Es lohnt sich in der OT also umso mehr, die Wiederanlaufreihenfolge so flexibel zu gestalten, dass sie für verschiedene Notfallszenarien passend ist.

Wer führt den Wiederanlauf eigentlich durch?

Bei OT-Systemen ist die Antwort auf diese Frage oft schnell klar: Der Systemhersteller muss das machen, schließlich hat man einen Wartungsvertrag mit einer festgelegten Reaktionszeit.

Das ist gut so! Nach der BIA sollte man als erstes prüfen, ob die RTO sich mit dieser Reaktionszeit deckt. Aber aufgepasst: Reaktionszeit bedeutet nicht, dass nach dieser Zeit das System auch wiederhergestellt ist! Stattdessen sollte man mit dem Systemhersteller in den Dialog gehen und sicherstellen, dass die RTOs bei der Wiederherstellung eingehalten werden können.

Hinzukommt, dass man in einem Notfallszenario ja meist Systeme verschiedener Hersteller wiederherstellen muss.

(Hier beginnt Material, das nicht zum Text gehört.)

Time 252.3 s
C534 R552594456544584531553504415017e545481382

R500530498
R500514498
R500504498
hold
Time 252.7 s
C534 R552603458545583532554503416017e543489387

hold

D.h. verschiedene Teams von verschiedenen Herstellern müssen sich abstimmen und ihre Abhängigkeiten voneinander beachten!

Zusammenfassung

Wie in kaum einer anderen Disziplin der Informationssicherheit unterscheidet sich die Notfallvorsorge für eine OT Umgebung drastisch von derjenigen einer IT-Umgebung. Bei der Durchführung einer BIA sollte auf die folgenden Aspekte geachtet werden:

· Das „Untragbarkeitsniveau“ ist in der OT oft schwieriger zu bestimmen. Und es sollte auf keinen Fall sofort festgelegt werden, dass „Anlage aus“ gleich „untragbar“ bedeutet.

· Es gibt diejenigen Komponenten, die vor dem Wiederanlauf der Anlage wiederhergestellt sein müssen; und es gibt diejenigen Komponenten, die erst später wiederhergestellt werden können. Dies beeinflusst die RTO massiv.

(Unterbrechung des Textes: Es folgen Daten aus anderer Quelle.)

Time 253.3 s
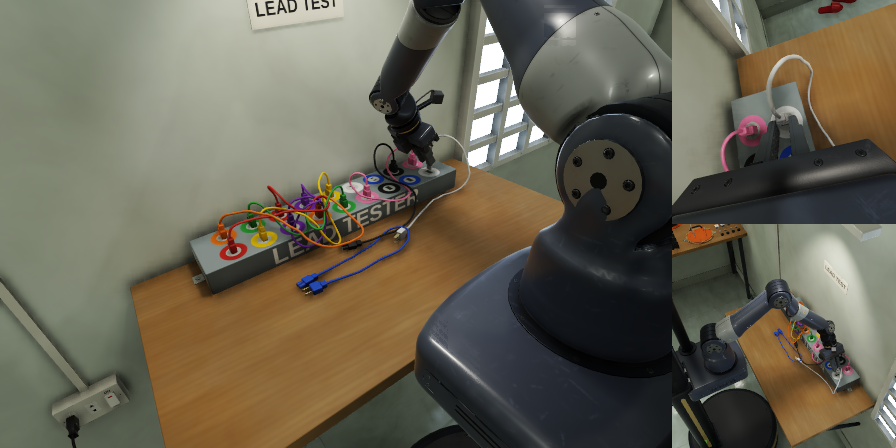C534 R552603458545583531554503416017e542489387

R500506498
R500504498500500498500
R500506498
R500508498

· Die Abhängigkeitsanalyse von OT-Komponenten fällt oft leichter. Dafür darf man die Abhängigkeiten der Prozesse aber nicht vernachlässigen!

· Die Wiederanlaufreihenfolge sollte modular und flexibel für verschiedenen Szenarien gestaltet werden. Z.B. ist nicht immer eine Wiederherstellung aller Systeme erforderlich.

· Es sollte festgelegt werden, wer die Wiederherstellung welches Systems durchführt. Oft ist man auf die Hilfe von Systemherstellern angewiesen.